In 2018, Wakefield did a study and found that 69% of Millennials keep track of their pets through technology. Millennials have embraced technology to care for their pets and now the rest of the word has, too.
Brick and mortar pet stores are making changes to compete with completely digital companies. The retailers who already had an omnichannel presence before COVID-19 were best set up for success.
Pet shops had to innovate as other retailers and restaurants have done with online ordering and curbside pick-up. Limited store hours and cutting non-essential item ordering such as toys and apparel are just some of the tactics pet stores had to put in place.
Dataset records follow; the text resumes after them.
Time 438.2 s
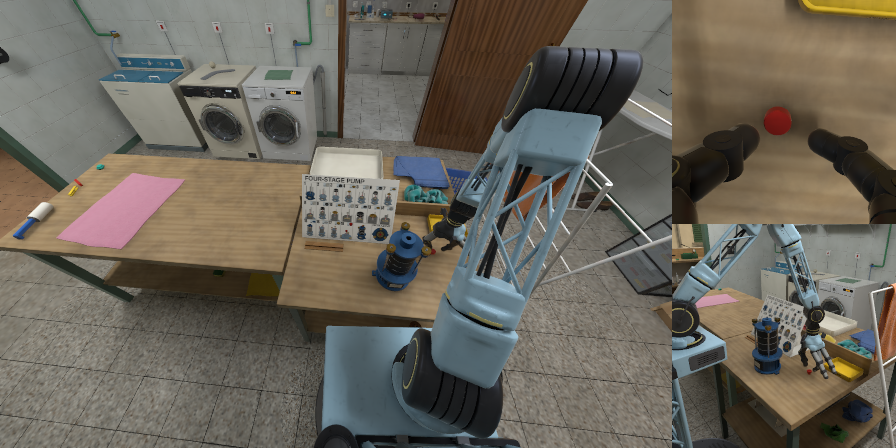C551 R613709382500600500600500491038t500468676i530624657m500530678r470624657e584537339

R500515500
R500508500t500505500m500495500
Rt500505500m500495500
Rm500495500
Pet big-box retailers got creative with blending a physical store location and an online presence. And digital-first pet brands swooped in to gain market share while the opportunity was hot.
The Future of Pet Care with COVID-19
It’s difficult to say what the future holds. Pet care is poised to take the wake of COVID-19 well. The industry has been on a growth trajectory. There is hope it will pull through with ease. Overall, the biggest trend here, is seeing how uncertainty impacts industries, which we get further into in our previous blog here.
The increase in adoption and foster care should be promising for a rebound that could be even better than 2008.
Will pet food and e-commerce sales be able to carry the industry through the pandemic? Only time will tell. The one thing that will never change is a love for man’s best friend.